DAPHNE DU MAURIER

(1907-1989)

Daphne du Maurier was born in London, the daughter of prominent actor Sir Gerald du Maurier and actress Muriel Beaumont. Her literary career began in 1931 with her first novel The Loving Spirit.

Her bestselling works were not at first taken seriously by critics, who considered her a ‘romantic novelist’. Over the years her work has earned an enduring reputation for narrative craft. Many have been adapted into films, including the novels Rebecca, Frenchman’s Creek, My Cousin Rachel, and Jamaica Inn, and the short stories The Birds and Don’t Look Now.

“Romantic” is a term that she deplored, given her novels rarely have a happy ending, and often have sinister overtones.

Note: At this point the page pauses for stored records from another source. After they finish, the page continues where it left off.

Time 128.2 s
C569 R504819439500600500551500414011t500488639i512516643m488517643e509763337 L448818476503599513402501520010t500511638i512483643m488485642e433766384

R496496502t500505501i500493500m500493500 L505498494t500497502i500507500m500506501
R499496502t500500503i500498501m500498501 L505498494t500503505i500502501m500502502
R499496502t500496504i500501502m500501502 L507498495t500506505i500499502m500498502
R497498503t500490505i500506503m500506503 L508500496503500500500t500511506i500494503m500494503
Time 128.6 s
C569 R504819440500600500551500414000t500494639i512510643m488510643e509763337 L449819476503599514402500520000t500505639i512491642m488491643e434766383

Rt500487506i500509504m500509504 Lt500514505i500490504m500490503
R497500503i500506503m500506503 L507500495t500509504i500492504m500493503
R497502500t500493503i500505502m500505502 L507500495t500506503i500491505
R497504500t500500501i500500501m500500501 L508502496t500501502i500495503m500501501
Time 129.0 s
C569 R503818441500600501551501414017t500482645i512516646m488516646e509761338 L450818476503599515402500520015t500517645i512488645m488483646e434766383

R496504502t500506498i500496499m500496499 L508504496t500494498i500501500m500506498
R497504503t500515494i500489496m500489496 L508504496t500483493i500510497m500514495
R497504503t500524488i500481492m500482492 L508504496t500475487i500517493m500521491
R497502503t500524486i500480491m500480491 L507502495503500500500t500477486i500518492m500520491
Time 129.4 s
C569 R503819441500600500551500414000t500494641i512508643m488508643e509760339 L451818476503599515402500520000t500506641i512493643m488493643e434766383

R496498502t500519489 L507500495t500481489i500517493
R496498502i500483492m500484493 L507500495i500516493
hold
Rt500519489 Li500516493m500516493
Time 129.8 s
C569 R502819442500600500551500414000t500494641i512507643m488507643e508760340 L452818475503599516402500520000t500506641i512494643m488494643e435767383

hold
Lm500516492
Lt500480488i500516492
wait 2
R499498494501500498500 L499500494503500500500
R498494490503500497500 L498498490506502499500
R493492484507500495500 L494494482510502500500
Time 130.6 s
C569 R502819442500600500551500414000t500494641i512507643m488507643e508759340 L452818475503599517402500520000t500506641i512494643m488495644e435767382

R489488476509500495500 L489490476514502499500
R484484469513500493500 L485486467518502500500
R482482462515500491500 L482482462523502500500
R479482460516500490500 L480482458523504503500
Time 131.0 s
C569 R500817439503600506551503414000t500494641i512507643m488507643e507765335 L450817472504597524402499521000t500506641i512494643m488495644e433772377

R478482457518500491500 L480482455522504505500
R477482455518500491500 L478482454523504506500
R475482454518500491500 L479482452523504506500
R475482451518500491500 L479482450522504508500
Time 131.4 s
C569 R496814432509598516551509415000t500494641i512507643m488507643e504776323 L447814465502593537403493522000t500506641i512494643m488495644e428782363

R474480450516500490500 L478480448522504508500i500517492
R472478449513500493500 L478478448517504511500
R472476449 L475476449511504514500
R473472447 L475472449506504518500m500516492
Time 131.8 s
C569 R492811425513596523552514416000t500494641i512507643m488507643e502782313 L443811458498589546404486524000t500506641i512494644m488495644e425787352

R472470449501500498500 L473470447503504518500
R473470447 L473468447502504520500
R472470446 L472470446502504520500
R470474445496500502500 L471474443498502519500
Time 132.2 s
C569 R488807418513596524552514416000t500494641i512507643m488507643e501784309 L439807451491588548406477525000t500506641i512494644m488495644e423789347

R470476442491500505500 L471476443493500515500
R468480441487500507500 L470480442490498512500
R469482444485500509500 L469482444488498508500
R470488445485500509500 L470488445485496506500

“I am not a romantic novelist. The only romantic novel I’ve ever written, and I do admit it was rather romantic, was Frenchman’s Creek. A woman falling in love with a pirate! Yes, that’s romantic, but not my others, not Jamaica Inn, not Rebecca. Rebecca was really a study in relationships and jealousy.”

Du Maurier spent much of her life in Cornwall, where most of her works are set. As her fame increased, along with accusations of plagiarism (notably for Rebecca), she became more reclusive.

After her death in 1989, stories spread about her alleged relationships with other women, including actress Gertrude Lawrence.

In correspondence that her family released to biographer Margaret Forster, du Maurier explained to a trusted few her own unique slant on her sexuality: her personality comprised two distinct people – the loving wife and mother (the side she showed to the world); and the lover (a “decidedly male energy”) hidden from virtually everyone and the power behind her artistic creativity. According to Forster’s biography, du Maurier believed the “male energy” propelled her writing.

The discovery, in 2011, of a collection of du Maurier’s forgotten short stories, written when she was 21, provides some insight into her mature style. One of them, The Doll, concerns a young woman’s obsession with a mechanical male sex doll; it has been deemed by du Maurier’s son Kit Browning to be “quite ahead of its time”.

Rebecca (1938)

“Last night I dreamt I went to Manderley again…”

There are few readers who will not recognize this as the opening of Daphne du Maurier’s most famous novel, Rebecca.

The novel was one of du Maurier’s most successful works, and was an immediate best seller, selling nearly 3 million copies between 1938 and 1965. Most likely with a little help from the famous Hitchcock adaption, the novel has never gone out of print.

With Rebecca, few critics at the time saw in the novel what the author wanted them to see: the exploration of the relationship between a man who has wealth, power and self confidence, and a woman who has none of these.

While du Maurier categorized Rebecca as a study in jealousy, she admitted its origins in her own life to few people. Her husband Tommy Browning had been engaged before marrying du Maurier, to Jan Ricardo, glamorous and dark-haired. The suspicion that Tommy remained attracted to Ricardo haunted Daphne, and partly inspired the story. In 1981, du Maurier remembered the novel’s gestation… “Seeds began to drop. A beautiful home…a first wife…jealousy, a wreck, perhaps at sea, near to the house… But something terrible would have to happen, I did not know what…”. She wrote in her notes prior to writing the book: ‘I want to build up the character of the first wife in the mind of the second…until wife 2 is haunted day and night…a tragedy is looming very close… and something happens.'”

Du Maurier and her husband, like Rebecca and Maximilian de Winter, were not faithful to one another. Subsequent to the novel’s publication, Jan Ricardo tragically died during the Second World War. She threw herself under a train.

The Birds (1952)

First published in her 1952 collection The Apple Tree, The Birds is a short story about a farmhand, his family, and his community that are attacked by flocks of birds with intent to kill. The story is set in du Maurier’s home county of Cornwall shortly after the end of the Second World War. Du Maurier’s inspiration for the story was the sight of a farmer being attacked by a flock of gulls as he ploughed a field.

The Birds was the inspiration for Alfred Hitchcock’s film of the same name, released in 1963. The film created new characters and a more elaborate plot, but kept du Maurier’s title, key scenes in the story, and the concept of unexplained bird attacks. One of the most chilling short stories you will ever read.